A couple of weeks later, Twitter closed more than 7,000 accounts for making pro-government propaganda: “Based on our analysis of the network’s technical indicators and account behaviors, the collection of fake and compromised accounts was being used to amplify political narratives favourable to the AK Parti [the governing party, AKP], and demonstrated strong support for President Erdogan.” Turkey has 13.6 million Twitter users, making it the company’s 7th largest market. Furthermore, it remains a highly politicized platform in Turkey, an online space where the youth organize collective actions, especially as it has become increasingly complicated to demonstrate in the streets.

An exiled journalist once complained to me about not being able to organise digital protests as successfully in Germany as in Turkey. Right after moving to Germany, he started to work as a journalist in Berlin but was poorly treated by his employer. In parallel, he also runs a popular Twitter account with more than one million followers, mainly in Turkey. He said, “If this had happened in Turkey, I would make it a hashtag and that would have fixed things.”

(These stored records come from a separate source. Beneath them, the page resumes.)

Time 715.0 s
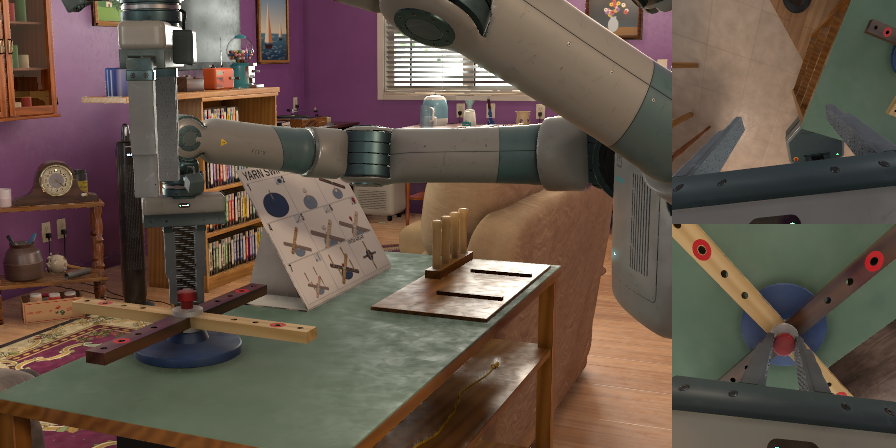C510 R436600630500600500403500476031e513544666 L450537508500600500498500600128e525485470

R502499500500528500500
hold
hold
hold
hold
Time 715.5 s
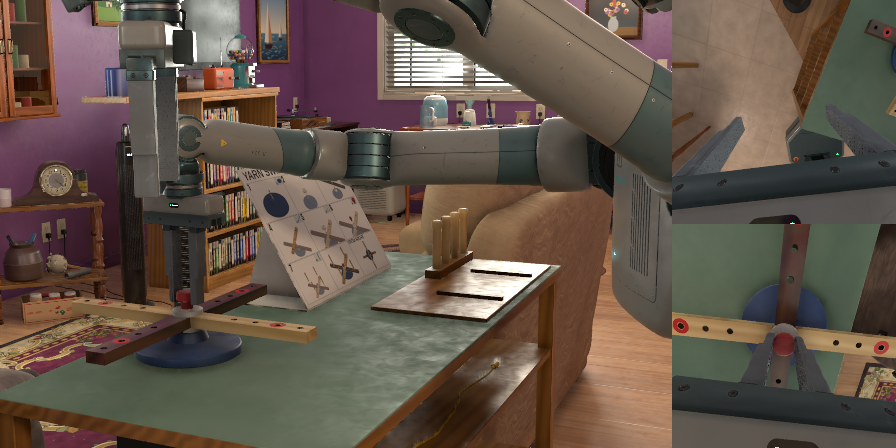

K. Zeynep Sarıaslan is a visiting fellow at the European Institute, London School of Economics and Political Science. She was previously at the Centre for Modern Oriental Studies in Berlin and worked as a lecturer at the University of Bern Institute of Social Anthropology. She studied sociology and social anthropology at the Middle East Technical University in Ankara and received her Ph.D. from the University of Zurich in 2018. Her current research project deals with reconfigurations of media, migration, digital cultures, and transnational politics.

This article is part of a pilot project for science communication of the SGMOIK, which provides mentoring in journalistic writing for academics. It has been co-published with «Geschichte der Gegenwart».